Based on this distinction, a procedure for identifying the most important uncertainties can be outlined:
The first step in the procedure is to perform an error analysis of the initial system model, roughly identifying and ranking the processes, according to their influence on the output. Only the processes with strong influence need to be considered in the further uncertainty analysis.
The second step in the procedure is – for the important processes identified in the first step - to quantify any uncertainty in market-based system delimitation described in the previous section, i.e. any uncertainties in the identification of the processes to include. This uncertainty is likely to be the dominating uncertainty for a process, except when the process can be unambiguously identified (due to a low uncertainty in the underlying market data) or when the variation between the possible processes is low (i.e. not likely to affect the result of the life cycle study). Only for these exceptions, there is a need to consider the further steps in the procedure.
The third step in the procedure is to quantify the uncertainty due to mismatch between the desired data and the available data. This uncertainty will dominate any uncertainty within the available data. Only for data, which are truly the desired data, it will be relevant – as a last step - to quantify the uncertainty within the available data.
Uncertainties can often be reduced by obtaining data of improved quality. This is the case when the cause of uncertainty is lack of data, a mismatch between the available and the desired data, or inadequate sampling procedures. However, in some cases, the uncertainty is inherent to the data, and cannot be reduced by further data collection.
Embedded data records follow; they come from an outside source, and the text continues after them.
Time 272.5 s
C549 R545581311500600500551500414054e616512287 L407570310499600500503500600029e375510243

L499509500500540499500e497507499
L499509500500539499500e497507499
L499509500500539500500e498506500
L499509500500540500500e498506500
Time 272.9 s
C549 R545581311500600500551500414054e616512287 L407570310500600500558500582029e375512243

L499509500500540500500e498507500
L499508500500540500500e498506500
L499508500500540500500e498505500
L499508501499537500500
This is especially the case:
o For forecasted data (both market data and process data), where the uncertainty is a reflection of the fundamental unpredictability of the future.
o When the actual geographical or temporal position of a specific process is unknown (and unknowable) and therefore has to be simulated by the use of an average covering a larger geographical area or time span.
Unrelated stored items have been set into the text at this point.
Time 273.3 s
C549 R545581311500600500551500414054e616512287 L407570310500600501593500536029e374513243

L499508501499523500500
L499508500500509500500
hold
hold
o When the variation at the site specific level has unknown causes or is caused by uncontrollable phenomena, such as climatic variation.
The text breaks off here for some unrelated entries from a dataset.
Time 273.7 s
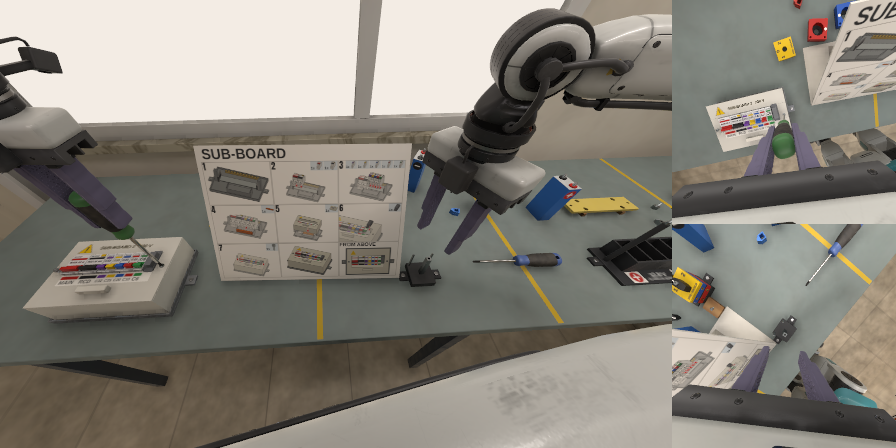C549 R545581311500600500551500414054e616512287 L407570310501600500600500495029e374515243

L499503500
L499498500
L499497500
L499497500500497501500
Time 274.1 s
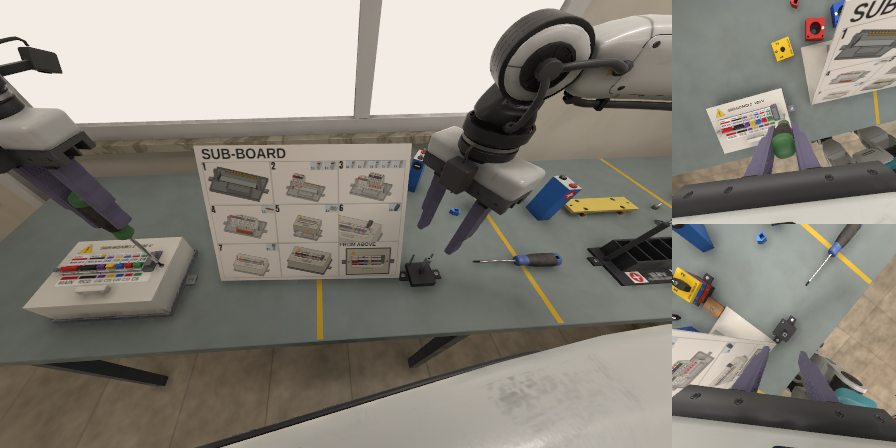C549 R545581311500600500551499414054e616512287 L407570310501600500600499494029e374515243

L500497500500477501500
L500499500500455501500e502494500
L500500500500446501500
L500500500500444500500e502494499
It follows from the above, that the minimum uncertainty of a life cycle inventory will most often be determined by the uncertainty involved in forecasting market data. Only when the most important processes can be unambiguously identified or when the variation between the possible processes is low, the minimum uncertainty may be determined by the uncertainty in forecasting process data, or – when forecasting is not relevant – the uncertainty of average data. When identified, this minimum uncertainty can be used as a boundary below which it is futile to quantify uncertainties further.
The market information applied in the system delimitation of prospective LCAs contributes not only to an increased reliability of the LCA results, but will most often also determine the overall uncertainty of the result. In data collection, this shifts the attention from the process data as such to the market data by which the relevant processes are identified. Data collection can be reduced to those processes that the market data reveal as being affected by the potential product substitution under study, and the precision of the process data can be limited to the boundary determined by the uncertainty by which the processes are identified.